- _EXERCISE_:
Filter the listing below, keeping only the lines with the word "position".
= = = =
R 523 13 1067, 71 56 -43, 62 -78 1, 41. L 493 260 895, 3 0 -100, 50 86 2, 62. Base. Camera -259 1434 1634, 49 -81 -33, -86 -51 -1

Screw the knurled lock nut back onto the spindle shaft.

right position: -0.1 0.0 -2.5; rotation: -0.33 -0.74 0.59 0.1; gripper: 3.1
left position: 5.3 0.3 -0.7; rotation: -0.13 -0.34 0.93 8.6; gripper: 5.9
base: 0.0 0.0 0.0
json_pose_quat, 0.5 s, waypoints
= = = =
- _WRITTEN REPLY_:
right position: -0.1 0.0 -2.5; rotation: -0.33 -0.74 0.59 0.1; gripper: 3.1
left position: 5.3 0.3 -0.7; rotation: -0.13 -0.34 0.93 8.6; gripper: 5.9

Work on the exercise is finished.